Let’s make this the last Liberal Party post for a while

It’s almost too kind to describe it as a death-wish. The Australian Liberal Party seems to be engaged in a quest for self-degradation and destruction of a kind that it’s hard to find precedents for. At least, that’s if we take seriously – as it now appears we must – the reports that it is set to elect Tony Abbott as its next federal president.

The federal presidency is not traditionally a high-profile role. Its purpose is to supervise the party’s federal organisation, but even administratively it is not very powerful: the organisational weight of the party is with its state divisions, and federal control is limited. It would not be quite fair to describe the presidency as a sinecure, but it would not be far from the truth. If its holder is frequently in the public eye, that’s a sign that something has gone wrong.

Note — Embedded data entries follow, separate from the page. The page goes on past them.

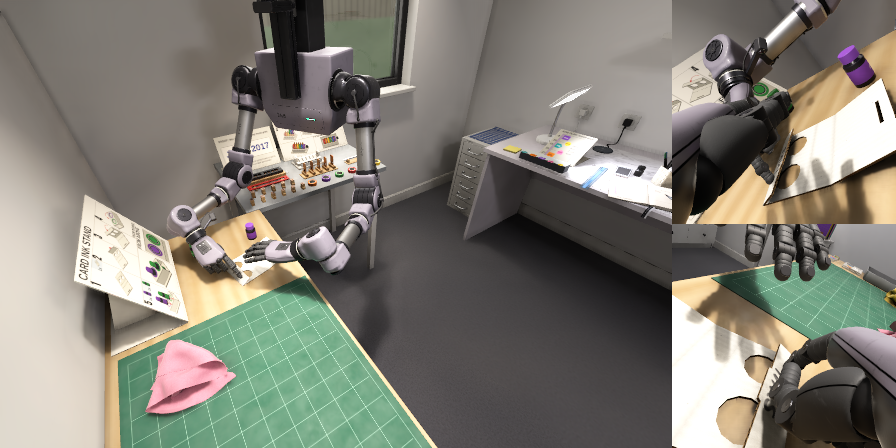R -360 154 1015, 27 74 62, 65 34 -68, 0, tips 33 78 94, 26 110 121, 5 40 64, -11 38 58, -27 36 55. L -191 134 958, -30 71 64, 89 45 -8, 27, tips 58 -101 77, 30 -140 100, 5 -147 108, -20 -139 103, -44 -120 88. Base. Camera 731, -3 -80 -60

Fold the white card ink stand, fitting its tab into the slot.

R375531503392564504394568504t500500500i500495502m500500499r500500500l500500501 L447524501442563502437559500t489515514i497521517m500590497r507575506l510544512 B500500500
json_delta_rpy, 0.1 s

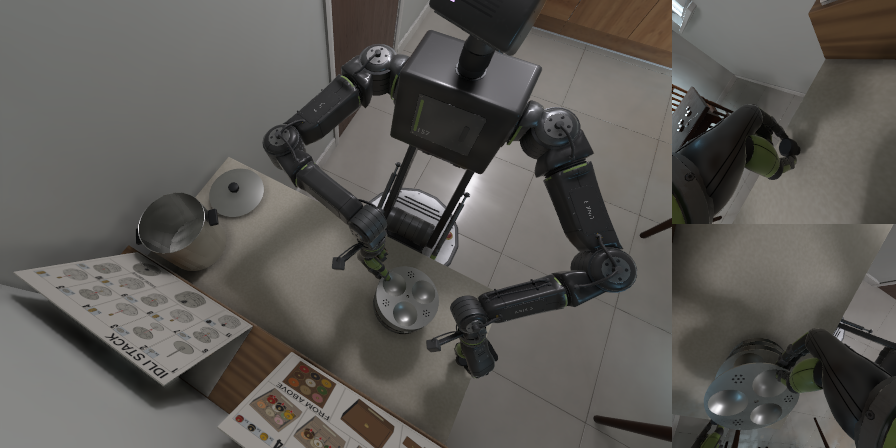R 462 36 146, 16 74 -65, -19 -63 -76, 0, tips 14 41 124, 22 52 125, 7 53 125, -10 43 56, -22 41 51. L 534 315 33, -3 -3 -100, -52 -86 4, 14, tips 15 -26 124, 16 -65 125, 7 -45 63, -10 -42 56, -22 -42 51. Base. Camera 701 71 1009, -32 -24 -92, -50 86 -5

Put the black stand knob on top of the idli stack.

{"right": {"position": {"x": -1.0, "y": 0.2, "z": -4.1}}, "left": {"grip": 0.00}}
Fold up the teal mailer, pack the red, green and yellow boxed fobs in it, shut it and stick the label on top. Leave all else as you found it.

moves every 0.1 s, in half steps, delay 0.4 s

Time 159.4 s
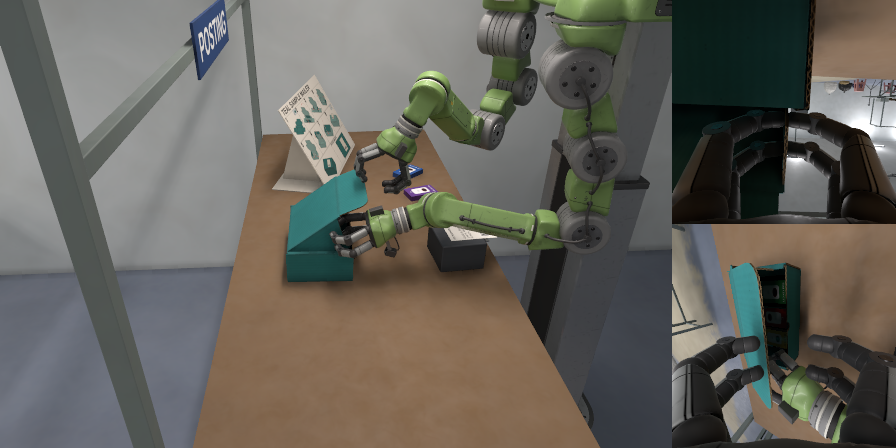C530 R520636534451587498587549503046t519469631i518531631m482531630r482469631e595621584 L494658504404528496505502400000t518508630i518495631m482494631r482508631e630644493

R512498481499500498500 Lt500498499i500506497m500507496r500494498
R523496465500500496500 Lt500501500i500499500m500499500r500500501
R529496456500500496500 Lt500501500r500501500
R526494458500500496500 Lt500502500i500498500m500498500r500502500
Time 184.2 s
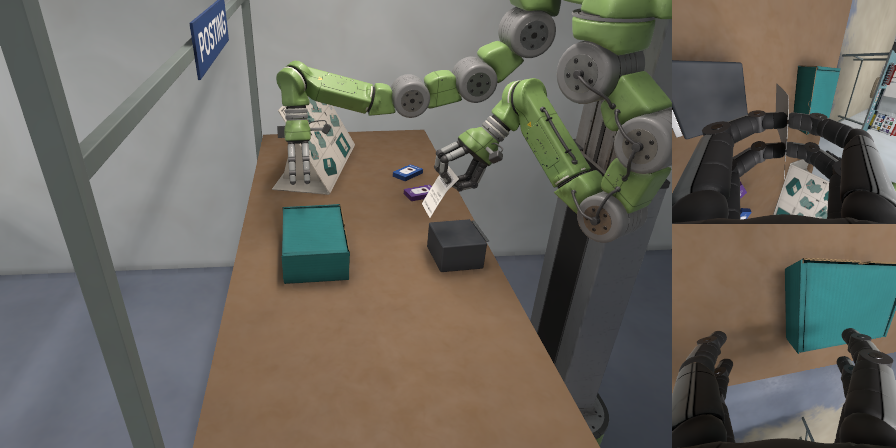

One previous president made a public splash: corporate fraudster John Elliott, who held the job from 1987 to 1990. (Three-year terms are the norm, sometimes repeated, although in theory the position is elected every year.) Elliott schemed to enter parliament himself and generally made life a misery for the party’s leaders, principally John Howard. The party has since tried to avoid repeating the experience: in 2011 Peter Reith was favorite for the job but ruined his chances by promising to take an activist role. The more sedate Alan Stockdale won a second term instead.

No Liberal leader has ever gone on to serve as president, but two have been serious contenders. Malcolm Fraser wanted the job in 1993, but eventually withdrew rather than contest a vote that he would have lost (leaving Tony Staley to be elected unopposed), and Alexander Downer was the subject of discussions in 2008, but nothing eventuated. It is probably not coincidental that both occasions followed major electoral defeats for the party – recycling a former leader can easily be seen as a sign of desperation.

This year, “desperation” is putting it mildly. Abbott and Downer are the two declared candidates: as Bernard Keane puts it, “Australia’s worst prime minister” against its “worst foreign affairs minister.” I described Downer’s candidacy in 2008 as “a rather tasteless joke” and he appears to have learnt nothing since; he remains a clueless practitioner of tribal hard-right politics. Yet with Abbott as his opponent he goes into the contest (in another Hindenburg moment) with the backing of the party’s left.

Not that it will do him any good. The right controls the federal organisation, and if it wants Abbott then that’s who it will get. Paul Sakkal at Channel Nine reports that “Sources with knowledge of the numbers in the 113-person federal council said the conservatives had about 70 of those votes sewn up for Abbott.”

A large part of the president’s job is to act as the leader’s eyes and ears in the organisation, so a leader who makes their preference clear – as Angus Taylor has for Abbott – is unlikely to be disappointed. And, to be fair, there’s a nice symmetry between the utter idiocy of Abbott as president and the utter idiocy of making Taylor leader in the first place.

In the parallel universe that Abbott and his boosters inhabit, of course, it all makes sense. Whatever the problem, the answer is always to move further to the right. But even among his ideological soulmates there are some who think that Abbott is just so much a loose cannon that he may damage their cause within the party.

And outside the party, the voters are looking on with bewilderment. Abbott will simply reinforce all their perceptions of a party that cares nothing for women, immigrants, young people or indeed democracy itself. The voters who agree with those positions are unlikely to be tempted, since they can get all that and more from One Nation (and without Abbott’s uncharacteristic scepticism about Vladimir Putin).

Meanwhile, the much larger number who disagree will just move further beyond the party’s reach.